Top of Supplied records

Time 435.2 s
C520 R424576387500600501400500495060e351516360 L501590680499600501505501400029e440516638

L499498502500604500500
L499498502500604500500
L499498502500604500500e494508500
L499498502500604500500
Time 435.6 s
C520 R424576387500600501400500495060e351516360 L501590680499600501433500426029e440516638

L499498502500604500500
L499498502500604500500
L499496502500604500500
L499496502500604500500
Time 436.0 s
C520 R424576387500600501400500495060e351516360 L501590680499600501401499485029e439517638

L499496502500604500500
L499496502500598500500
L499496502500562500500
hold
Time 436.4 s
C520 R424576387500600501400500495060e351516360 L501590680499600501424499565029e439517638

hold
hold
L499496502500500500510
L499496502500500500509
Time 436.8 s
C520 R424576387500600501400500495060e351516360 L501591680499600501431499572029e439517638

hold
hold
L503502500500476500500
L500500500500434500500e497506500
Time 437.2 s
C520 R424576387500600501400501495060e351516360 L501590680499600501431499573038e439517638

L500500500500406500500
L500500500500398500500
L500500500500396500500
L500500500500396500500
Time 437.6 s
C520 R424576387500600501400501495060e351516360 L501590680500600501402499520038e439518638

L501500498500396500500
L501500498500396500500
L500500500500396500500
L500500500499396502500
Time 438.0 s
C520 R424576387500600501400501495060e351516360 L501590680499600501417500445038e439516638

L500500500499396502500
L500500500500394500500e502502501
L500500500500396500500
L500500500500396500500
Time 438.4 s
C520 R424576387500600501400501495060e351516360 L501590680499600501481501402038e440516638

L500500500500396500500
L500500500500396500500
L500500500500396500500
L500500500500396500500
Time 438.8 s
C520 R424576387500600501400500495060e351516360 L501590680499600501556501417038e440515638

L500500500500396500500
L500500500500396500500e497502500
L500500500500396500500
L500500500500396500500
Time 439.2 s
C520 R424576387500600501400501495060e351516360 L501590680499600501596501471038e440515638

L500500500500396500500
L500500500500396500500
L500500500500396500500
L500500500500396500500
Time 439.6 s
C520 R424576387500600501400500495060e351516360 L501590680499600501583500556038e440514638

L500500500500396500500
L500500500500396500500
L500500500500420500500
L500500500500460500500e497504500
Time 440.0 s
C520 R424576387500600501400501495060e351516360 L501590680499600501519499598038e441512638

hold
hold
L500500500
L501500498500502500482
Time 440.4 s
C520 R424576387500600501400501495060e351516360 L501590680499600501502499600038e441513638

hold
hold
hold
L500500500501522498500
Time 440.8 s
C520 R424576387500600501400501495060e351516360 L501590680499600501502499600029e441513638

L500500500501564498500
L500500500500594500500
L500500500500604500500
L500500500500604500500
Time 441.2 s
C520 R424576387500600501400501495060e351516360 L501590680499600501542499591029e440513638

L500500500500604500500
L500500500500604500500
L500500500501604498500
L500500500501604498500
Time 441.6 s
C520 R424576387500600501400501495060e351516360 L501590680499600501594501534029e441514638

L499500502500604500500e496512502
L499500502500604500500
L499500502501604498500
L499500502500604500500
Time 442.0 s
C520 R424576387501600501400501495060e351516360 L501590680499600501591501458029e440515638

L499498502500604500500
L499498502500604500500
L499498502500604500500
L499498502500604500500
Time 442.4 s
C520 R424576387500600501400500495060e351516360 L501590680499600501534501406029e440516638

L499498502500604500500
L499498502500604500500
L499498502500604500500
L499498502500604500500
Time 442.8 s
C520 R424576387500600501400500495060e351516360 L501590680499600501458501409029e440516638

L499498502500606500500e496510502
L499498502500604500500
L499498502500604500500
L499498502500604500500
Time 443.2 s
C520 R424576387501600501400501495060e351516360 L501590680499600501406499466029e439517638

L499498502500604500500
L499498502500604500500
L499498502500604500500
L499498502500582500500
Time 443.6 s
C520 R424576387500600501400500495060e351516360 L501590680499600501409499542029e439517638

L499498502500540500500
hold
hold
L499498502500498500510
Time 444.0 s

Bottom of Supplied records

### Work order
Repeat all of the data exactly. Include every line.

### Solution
Time 435.2 s
C520 R424576387500600501400500495060e351516360 L501590680499600501505501400029e440516638

L499498502500604500500
L499498502500604500500
L499498502500604500500e494508500
L499498502500604500500
Time 435.6 s
C520 R424576387500600501400500495060e351516360 L501590680499600501433500426029e440516638

L499498502500604500500
L499498502500604500500
L499496502500604500500
L499496502500604500500
Time 436.0 s
C520 R424576387500600501400500495060e351516360 L501590680499600501401499485029e439517638

L499496502500604500500
L499496502500598500500
L499496502500562500500
hold
Time 436.4 s
C520 R424576387500600501400500495060e351516360 L501590680499600501424499565029e439517638

hold
hold
L499496502500500500510
L499496502500500500509
Time 436.8 s
C520 R424576387500600501400500495060e351516360 L501591680499600501431499572029e439517638

hold
hold
L503502500500476500500
L500500500500434500500e497506500
Time 437.2 s
C520 R424576387500600501400501495060e351516360 L501590680499600501431499573038e439517638

L500500500500406500500
L500500500500398500500
L500500500500396500500
L500500500500396500500
Time 437.6 s
C520 R424576387500600501400501495060e351516360 L501590680500600501402499520038e439518638

L501500498500396500500
L501500498500396500500
L500500500500396500500
L500500500499396502500
Time 438.0 s
C520 R424576387500600501400501495060e351516360 L501590680499600501417500445038e439516638

L500500500499396502500
L500500500500394500500e502502501
L500500500500396500500
L500500500500396500500
Time 438.4 s
C520 R424576387500600501400501495060e351516360 L501590680499600501481501402038e440516638

L500500500500396500500
L500500500500396500500
L500500500500396500500
L500500500500396500500
Time 438.8 s
C520 R424576387500600501400500495060e351516360 L501590680499600501556501417038e440515638

L500500500500396500500
L500500500500396500500e497502500
L500500500500396500500
L500500500500396500500
Time 439.2 s
C520 R424576387500600501400501495060e351516360 L501590680499600501596501471038e440515638

L500500500500396500500
L500500500500396500500
L500500500500396500500
L500500500500396500500
Time 439.6 s
C520 R424576387500600501400500495060e351516360 L501590680499600501583500556038e440514638

L500500500500396500500
L500500500500396500500
L500500500500420500500
L500500500500460500500e497504500
Time 440.0 s
C520 R424576387500600501400501495060e351516360 L501590680499600501519499598038e441512638

hold
hold
L500500500
L501500498500502500482
Time 440.4 s
C520 R424576387500600501400501495060e351516360 L501590680499600501502499600038e441513638

hold
hold
hold
L500500500501522498500
Time 440.8 s
C520 R424576387500600501400501495060e351516360 L501590680499600501502499600029e441513638

L500500500501564498500
L500500500500594500500
L500500500500604500500
L500500500500604500500
Time 441.2 s
C520 R424576387500600501400501495060e351516360 L501590680499600501542499591029e440513638

L500500500500604500500
L500500500500604500500
L500500500501604498500
L500500500501604498500
Time 441.6 s
C520 R424576387500600501400501495060e351516360 L501590680499600501594501534029e441514638

L499500502500604500500e496512502
L499500502500604500500
L499500502501604498500
L499500502500604500500
Time 442.0 s
C520 R424576387501600501400501495060e351516360 L501590680499600501591501458029e440515638

L499498502500604500500
L499498502500604500500
L499498502500604500500
L499498502500604500500
Time 442.4 s
C520 R424576387500600501400500495060e351516360 L501590680499600501534501406029e440516638

L499498502500604500500
L499498502500604500500
L499498502500604500500
L499498502500604500500
Time 442.8 s
C520 R424576387500600501400500495060e351516360 L501590680499600501458501409029e440516638

L499498502500606500500e496510502
L499498502500604500500
L499498502500604500500
L499498502500604500500
Time 443.2 s
C520 R424576387501600501400501495060e351516360 L501590680499600501406499466029e439517638

L499498502500604500500
L499498502500604500500
L499498502500604500500
L499498502500582500500
Time 443.6 s
C520 R424576387500600501400500495060e351516360 L501590680499600501409499542029e439517638

L499498502500540500500
hold
hold
L499498502500498500510
Time 444.0 s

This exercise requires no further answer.